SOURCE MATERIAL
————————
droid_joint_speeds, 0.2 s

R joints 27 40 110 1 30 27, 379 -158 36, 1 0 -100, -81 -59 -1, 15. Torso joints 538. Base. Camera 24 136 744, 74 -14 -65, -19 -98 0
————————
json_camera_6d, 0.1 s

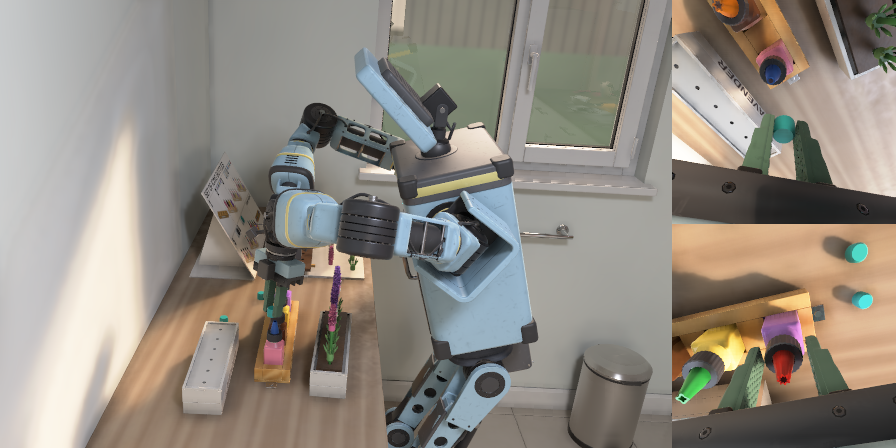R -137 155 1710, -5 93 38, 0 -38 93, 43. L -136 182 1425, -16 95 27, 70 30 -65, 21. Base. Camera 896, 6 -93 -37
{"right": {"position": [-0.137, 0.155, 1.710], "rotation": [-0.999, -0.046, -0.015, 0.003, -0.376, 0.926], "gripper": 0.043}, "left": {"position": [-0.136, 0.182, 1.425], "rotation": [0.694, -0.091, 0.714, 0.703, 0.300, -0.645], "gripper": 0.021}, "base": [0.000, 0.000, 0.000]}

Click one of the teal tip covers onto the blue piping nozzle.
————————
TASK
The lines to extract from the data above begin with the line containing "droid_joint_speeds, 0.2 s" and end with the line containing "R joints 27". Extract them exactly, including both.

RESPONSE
droid_joint_speeds, 0.2 s

R joints 27 40 110 1 30 27, 379 -158 36, 1 0 -100, -81 -59 -1, 15. Torso joints 538. Base. Camera 24 136 744, 74 -14 -65, -19 -98 0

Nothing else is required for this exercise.